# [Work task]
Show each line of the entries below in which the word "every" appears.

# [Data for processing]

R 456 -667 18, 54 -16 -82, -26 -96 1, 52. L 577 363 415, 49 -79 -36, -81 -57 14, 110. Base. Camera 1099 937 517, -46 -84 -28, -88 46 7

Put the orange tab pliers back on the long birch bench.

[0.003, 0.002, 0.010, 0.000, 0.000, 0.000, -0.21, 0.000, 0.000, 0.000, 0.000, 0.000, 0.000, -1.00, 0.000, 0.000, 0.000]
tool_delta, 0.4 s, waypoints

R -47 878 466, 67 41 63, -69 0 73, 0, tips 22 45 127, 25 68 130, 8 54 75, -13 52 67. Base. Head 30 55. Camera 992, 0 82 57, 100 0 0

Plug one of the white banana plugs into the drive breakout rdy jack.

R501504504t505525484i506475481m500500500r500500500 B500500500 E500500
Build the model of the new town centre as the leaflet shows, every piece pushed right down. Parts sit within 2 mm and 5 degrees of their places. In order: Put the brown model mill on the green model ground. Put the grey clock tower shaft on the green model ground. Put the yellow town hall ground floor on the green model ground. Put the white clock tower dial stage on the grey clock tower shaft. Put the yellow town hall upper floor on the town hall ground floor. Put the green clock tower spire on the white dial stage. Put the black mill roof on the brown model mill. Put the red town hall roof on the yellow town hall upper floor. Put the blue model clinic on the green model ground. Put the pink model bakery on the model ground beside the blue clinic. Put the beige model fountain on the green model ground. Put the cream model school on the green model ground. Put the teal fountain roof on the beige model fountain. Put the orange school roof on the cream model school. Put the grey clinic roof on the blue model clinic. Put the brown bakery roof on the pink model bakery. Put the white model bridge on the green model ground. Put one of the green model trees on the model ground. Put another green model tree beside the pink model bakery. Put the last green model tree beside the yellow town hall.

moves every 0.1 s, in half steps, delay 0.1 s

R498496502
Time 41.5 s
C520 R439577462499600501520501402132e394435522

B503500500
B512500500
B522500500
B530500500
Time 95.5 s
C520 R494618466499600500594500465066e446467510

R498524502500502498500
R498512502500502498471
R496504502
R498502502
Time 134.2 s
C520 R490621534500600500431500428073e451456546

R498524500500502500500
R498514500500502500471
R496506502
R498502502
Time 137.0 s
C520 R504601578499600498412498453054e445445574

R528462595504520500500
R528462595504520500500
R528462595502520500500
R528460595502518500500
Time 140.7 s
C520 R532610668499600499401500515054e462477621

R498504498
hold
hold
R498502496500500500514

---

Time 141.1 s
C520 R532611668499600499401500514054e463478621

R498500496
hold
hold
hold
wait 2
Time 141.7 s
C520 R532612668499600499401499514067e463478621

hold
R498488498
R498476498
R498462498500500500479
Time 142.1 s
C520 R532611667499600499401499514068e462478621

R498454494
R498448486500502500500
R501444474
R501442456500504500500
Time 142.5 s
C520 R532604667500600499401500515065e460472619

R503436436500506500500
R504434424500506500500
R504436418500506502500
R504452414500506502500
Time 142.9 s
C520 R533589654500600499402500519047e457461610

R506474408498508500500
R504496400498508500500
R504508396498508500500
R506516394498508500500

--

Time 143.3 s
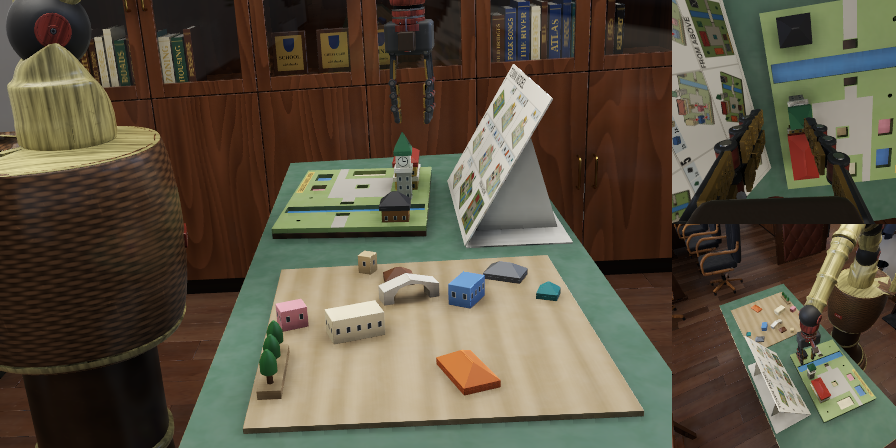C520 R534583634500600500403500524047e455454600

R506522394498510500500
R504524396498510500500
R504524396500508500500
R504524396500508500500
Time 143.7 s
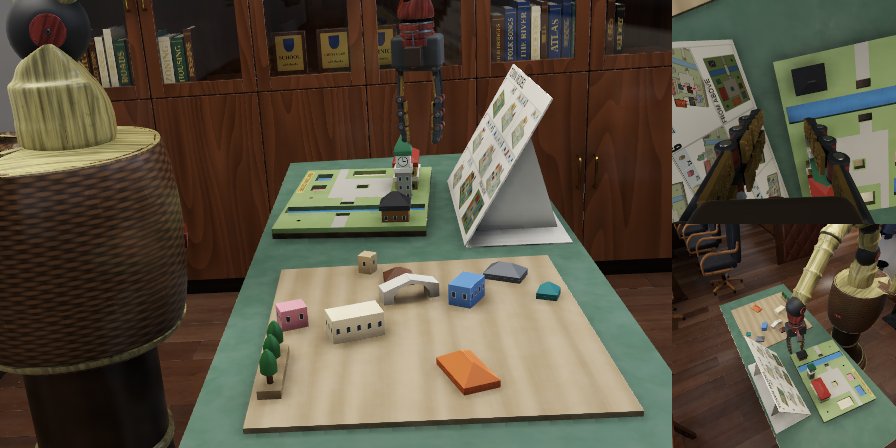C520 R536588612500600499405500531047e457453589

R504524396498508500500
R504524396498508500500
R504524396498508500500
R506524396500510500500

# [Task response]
Build the model of the new town centre as the leaflet shows, every piece pushed right down. Parts sit within 2 mm and 5 degrees of their places. In order: Put the brown model mill on the green model ground. Put the grey clock tower shaft on the green model ground. Put the yellow town hall ground floor on the green model ground. Put the white clock tower dial stage on the grey clock tower shaft. Put the yellow town hall upper floor on the town hall ground floor. Put the green clock tower spire on the white dial stage. Put the black mill roof on the brown model mill. Put the red town hall roof on the yellow town hall upper floor. Put the blue model clinic on the green model ground. Put the pink model bakery on the model ground beside the blue clinic. Put the beige model fountain on the green model ground. Put the cream model school on the green model ground. Put the teal fountain roof on the beige model fountain. Put the orange school roof on the cream model school. Put the grey clinic roof on the blue model clinic. Put the brown bakery roof on the pink model bakery. Put the white model bridge on the green model ground. Put one of the green model trees on the model ground. Put another green model tree beside the pink model bakery. Put the last green model tree beside the yellow town hall.
moves every 0.1 s, in half steps, delay 0.1 s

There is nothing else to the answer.